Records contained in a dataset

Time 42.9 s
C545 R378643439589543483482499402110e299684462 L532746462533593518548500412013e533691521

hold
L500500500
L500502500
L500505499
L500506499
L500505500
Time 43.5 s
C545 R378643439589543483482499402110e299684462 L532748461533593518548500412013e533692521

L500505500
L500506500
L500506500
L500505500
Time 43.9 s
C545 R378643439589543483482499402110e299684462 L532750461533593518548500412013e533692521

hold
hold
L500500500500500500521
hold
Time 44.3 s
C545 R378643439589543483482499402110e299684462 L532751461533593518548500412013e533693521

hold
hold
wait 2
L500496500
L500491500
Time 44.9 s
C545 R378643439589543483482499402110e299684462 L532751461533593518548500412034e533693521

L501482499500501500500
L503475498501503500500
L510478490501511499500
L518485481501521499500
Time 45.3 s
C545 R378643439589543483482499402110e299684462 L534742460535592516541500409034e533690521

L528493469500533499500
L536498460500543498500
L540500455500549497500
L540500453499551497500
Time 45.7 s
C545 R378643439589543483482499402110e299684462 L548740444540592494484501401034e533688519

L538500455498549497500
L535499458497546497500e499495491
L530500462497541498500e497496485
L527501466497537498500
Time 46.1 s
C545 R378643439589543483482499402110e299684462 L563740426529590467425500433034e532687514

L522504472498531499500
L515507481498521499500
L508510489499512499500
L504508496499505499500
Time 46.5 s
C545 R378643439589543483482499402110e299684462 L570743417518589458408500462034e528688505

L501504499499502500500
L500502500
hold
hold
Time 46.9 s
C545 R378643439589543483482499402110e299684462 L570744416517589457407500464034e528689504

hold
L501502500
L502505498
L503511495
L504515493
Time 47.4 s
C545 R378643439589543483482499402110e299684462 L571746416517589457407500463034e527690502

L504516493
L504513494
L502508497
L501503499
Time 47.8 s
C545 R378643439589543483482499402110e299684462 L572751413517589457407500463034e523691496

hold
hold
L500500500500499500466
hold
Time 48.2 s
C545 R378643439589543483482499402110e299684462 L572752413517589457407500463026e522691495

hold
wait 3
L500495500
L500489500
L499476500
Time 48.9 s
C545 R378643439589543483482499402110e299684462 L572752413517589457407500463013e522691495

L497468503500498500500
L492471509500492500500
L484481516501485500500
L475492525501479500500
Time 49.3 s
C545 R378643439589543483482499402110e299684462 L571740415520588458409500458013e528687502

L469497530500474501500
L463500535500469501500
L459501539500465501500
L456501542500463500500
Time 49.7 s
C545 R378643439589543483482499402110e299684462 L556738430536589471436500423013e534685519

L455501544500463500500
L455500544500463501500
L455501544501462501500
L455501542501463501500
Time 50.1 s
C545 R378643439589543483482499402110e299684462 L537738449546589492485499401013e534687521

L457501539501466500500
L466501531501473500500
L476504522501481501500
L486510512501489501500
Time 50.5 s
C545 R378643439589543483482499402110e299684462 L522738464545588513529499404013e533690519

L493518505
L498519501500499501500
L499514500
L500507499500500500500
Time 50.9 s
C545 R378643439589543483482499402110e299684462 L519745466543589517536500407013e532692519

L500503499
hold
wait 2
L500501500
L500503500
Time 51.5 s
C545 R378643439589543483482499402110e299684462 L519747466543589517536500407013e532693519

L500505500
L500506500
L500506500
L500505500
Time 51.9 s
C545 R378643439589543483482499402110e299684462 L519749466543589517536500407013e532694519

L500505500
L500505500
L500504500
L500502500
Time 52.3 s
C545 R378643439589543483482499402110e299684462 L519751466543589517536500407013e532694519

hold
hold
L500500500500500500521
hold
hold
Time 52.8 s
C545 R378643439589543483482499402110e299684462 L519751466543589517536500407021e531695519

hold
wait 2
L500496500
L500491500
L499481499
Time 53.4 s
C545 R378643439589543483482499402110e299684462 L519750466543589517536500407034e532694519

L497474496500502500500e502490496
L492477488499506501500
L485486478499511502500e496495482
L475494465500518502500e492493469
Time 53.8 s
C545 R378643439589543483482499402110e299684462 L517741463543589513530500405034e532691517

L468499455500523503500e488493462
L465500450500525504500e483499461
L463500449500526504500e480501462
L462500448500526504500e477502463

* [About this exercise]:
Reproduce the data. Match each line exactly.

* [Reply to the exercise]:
Time 42.9 s
C545 R378643439589543483482499402110e299684462 L532746462533593518548500412013e533691521

hold
L500500500
L500502500
L500505499
L500506499
L500505500
Time 43.5 s
C545 R378643439589543483482499402110e299684462 L532748461533593518548500412013e533692521

L500505500
L500506500
L500506500
L500505500
Time 43.9 s
C545 R378643439589543483482499402110e299684462 L532750461533593518548500412013e533692521

hold
hold
L500500500500500500521
hold
Time 44.3 s
C545 R378643439589543483482499402110e299684462 L532751461533593518548500412013e533693521

hold
hold
wait 2
L500496500
L500491500
Time 44.9 s
C545 R378643439589543483482499402110e299684462 L532751461533593518548500412034e533693521

L501482499500501500500
L503475498501503500500
L510478490501511499500
L518485481501521499500
Time 45.3 s
C545 R378643439589543483482499402110e299684462 L534742460535592516541500409034e533690521

L528493469500533499500
L536498460500543498500
L540500455500549497500
L540500453499551497500
Time 45.7 s
C545 R378643439589543483482499402110e299684462 L548740444540592494484501401034e533688519

L538500455498549497500
L535499458497546497500e499495491
L530500462497541498500e497496485
L527501466497537498500
Time 46.1 s
C545 R378643439589543483482499402110e299684462 L563740426529590467425500433034e532687514

L522504472498531499500
L515507481498521499500
L508510489499512499500
L504508496499505499500
Time 46.5 s
C545 R378643439589543483482499402110e299684462 L570743417518589458408500462034e528688505

L501504499499502500500
L500502500
hold
hold
Time 46.9 s
C545 R378643439589543483482499402110e299684462 L570744416517589457407500464034e528689504

hold
L501502500
L502505498
L503511495
L504515493
Time 47.4 s
C545 R378643439589543483482499402110e299684462 L571746416517589457407500463034e527690502

L504516493
L504513494
L502508497
L501503499
Time 47.8 s
C545 R378643439589543483482499402110e299684462 L572751413517589457407500463034e523691496

hold
hold
L500500500500499500466
hold
Time 48.2 s
C545 R378643439589543483482499402110e299684462 L572752413517589457407500463026e522691495

hold
wait 3
L500495500
L500489500
L499476500
Time 48.9 s
C545 R378643439589543483482499402110e299684462 L572752413517589457407500463013e522691495

L497468503500498500500
L492471509500492500500
L484481516501485500500
L475492525501479500500
Time 49.3 s
C545 R378643439589543483482499402110e299684462 L571740415520588458409500458013e528687502

L469497530500474501500
L463500535500469501500
L459501539500465501500
L456501542500463500500
Time 49.7 s
C545 R378643439589543483482499402110e299684462 L556738430536589471436500423013e534685519

L455501544500463500500
L455500544500463501500
L455501544501462501500
L455501542501463501500
Time 50.1 s
C545 R378643439589543483482499402110e299684462 L537738449546589492485499401013e534687521

L457501539501466500500
L466501531501473500500
L476504522501481501500
L486510512501489501500
Time 50.5 s
C545 R378643439589543483482499402110e299684462 L522738464545588513529499404013e533690519

L493518505
L498519501500499501500
L499514500
L500507499500500500500
Time 50.9 s
C545 R378643439589543483482499402110e299684462 L519745466543589517536500407013e532692519

L500503499
hold
wait 2
L500501500
L500503500
Time 51.5 s
C545 R378643439589543483482499402110e299684462 L519747466543589517536500407013e532693519

L500505500
L500506500
L500506500
L500505500
Time 51.9 s
C545 R378643439589543483482499402110e299684462 L519749466543589517536500407013e532694519

L500505500
L500505500
L500504500
L500502500
Time 52.3 s
C545 R378643439589543483482499402110e299684462 L519751466543589517536500407013e532694519

hold
hold
L500500500500500500521
hold
hold
Time 52.8 s
C545 R378643439589543483482499402110e299684462 L519751466543589517536500407021e531695519

hold
wait 2
L500496500
L500491500
L499481499
Time 53.4 s
C545 R378643439589543483482499402110e299684462 L519750466543589517536500407034e532694519

L497474496500502500500e502490496
L492477488499506501500
L485486478499511502500e496495482
L475494465500518502500e492493469
Time 53.8 s
C545 R378643439589543483482499402110e299684462 L517741463543589513530500405034e532691517

L468499455500523503500e488493462
L465500450500525504500e483499461
L463500449500526504500e480501462
L462500448500526504500e477502463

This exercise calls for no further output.